3.4. Characteristics and Performance Metrics of Routing Protocols in MANETs

Commonly, there are four main metrics presented in [32] as parameters of QoS which are dropped packet (or packet delivery ratio), delay (route latency), jitter (delay variance), and bandwidth. Table 1 provides a list of popular qualitative and quantitative properties and characteristics of MANET routing protocols as well [33,34]. Some of the metrics in [34] are applied to compare proactive and reactive routing protocols in terms of overhead, scalability, and loop-freedom. The purpose of referring to performance metrics in this paper is to correlate proactive, reactive and hybrid protocols according to these metrics.

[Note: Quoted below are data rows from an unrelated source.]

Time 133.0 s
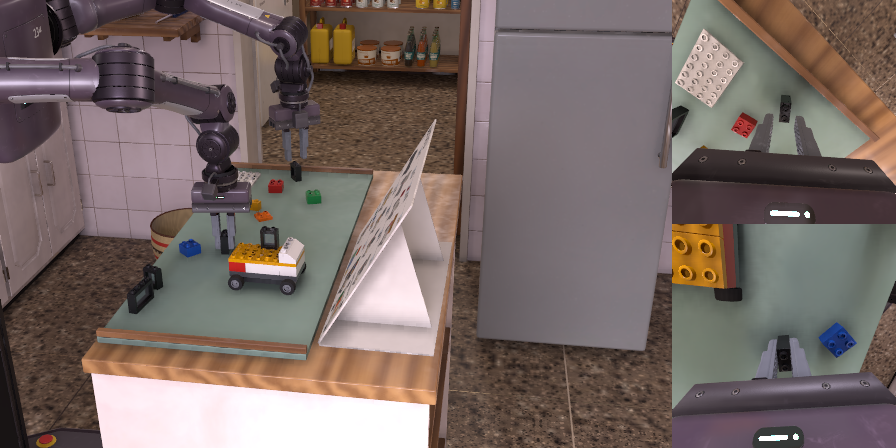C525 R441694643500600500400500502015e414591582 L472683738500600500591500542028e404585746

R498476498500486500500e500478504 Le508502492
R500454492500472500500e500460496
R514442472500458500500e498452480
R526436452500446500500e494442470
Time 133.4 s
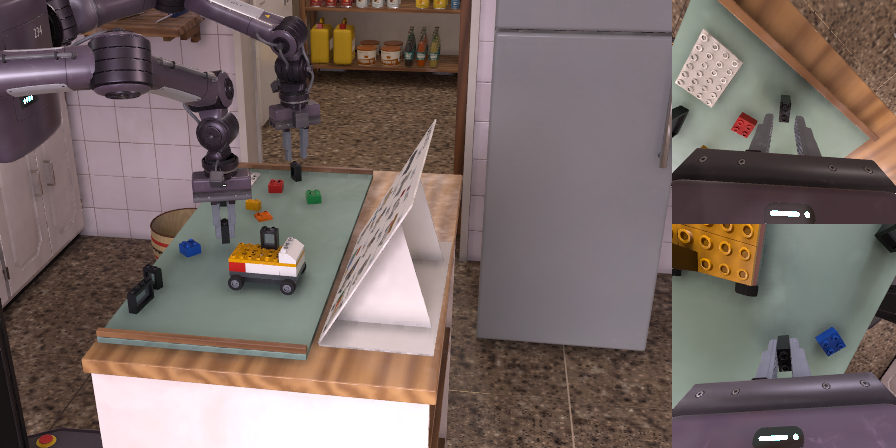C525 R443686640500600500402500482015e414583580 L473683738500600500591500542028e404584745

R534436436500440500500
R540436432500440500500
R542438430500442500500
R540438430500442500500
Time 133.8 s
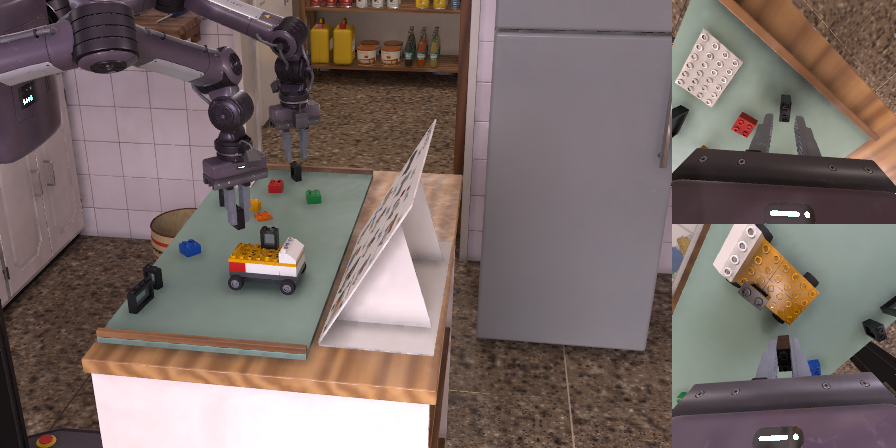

Considering that some publications have contrasted routing protocols using the packet delivery ratio, control overhead, hop count, and end-to-end delay, the performance of routing protocols in this paper is mostly evaluated in terms of delay, jitter and dropped packets with random obstacle mobility model. To define the simulation scenarios, we used the same basis as in [39,40]. Some of these values are shown in the Table 2.

In order to analyze results and measure behavior of protocols, we selected some indicators from [33,41]. These indicators are performance, protocol overhead, packet dropped, average delay and the variation of the delay or jitter. They are all compared with those of the following protocols: AOMDV, AODV and DSDV.

4. Results

The NS2 simulator [10] is used to determine protocols behaviour with the data shown in Table 1. In order to determine which is the best protocol, we considered the following indicators:

– Average Delay. This is very significant to measure for our purpose, because there is a need to send and receive network management information as soon as possible. With 30 connections, and with 120 and 150 nodes, AOMDV protocol yields little delays. Instead, with 60 connections, the panorama changes to demonstrate a great advantage in AOMDV usage over AODV and DSDV. Collected data is shown in Table 3, Table 4, Figure 5 (a), and Figure 5 (b).

– Packet delay variation. It is the difference or delay between end-to-end communication selected packets. In MANETs, it allows to measure convergence and network stability.

This parameter is related to the mean fluctuation and helps us to determine which one of the three protocols would be the most appropriate. The protocol with the lower jitter is the best, and it is the AOMDV. The simulation results are shown in Table 5, Table 6, Figure 6 (a) and Figure 6 (b).

– Dropped Packet. This is the number of packets dropped by intermediate nodes due to the effects produced by its own continuous mobility, timer expiration, and unreachable destinations by Address Resolution Protocol (ARP).

The purpose of this simulation is to set up which of the three routing protocols developed shows better QoS characteristics. According to the analysis, the protocol that removes fewer packets during transmission is the AOMDV protocol, both with 30 and with 60 connections. Data is shown in Table 7 y Table 8, Figure 7 (a) and Figure 7 (b).

5. Conclusions

Mobility models are representations of human behavior that require prior analysis and should be analyzed in all their dimensions. In this article they were implemented on a defined and simulated urban area, considering random obstacles, and governed by various parameters such as time of simulation, number of nodes, and others.

The Random Obstacle Mobility Model grants QoS parameters to be analyzed reliably in routing protocols simulations to adapt for more unpredictable cases in this research.

Finally, of the twenty-four simulated scenarios under AODV, DSDV and AOMDV routing protocols, the one that has greater compatibility with the Random Obstacle Mobility Model, and best QoS characteristics at the communication time between nodes is the AOMDV.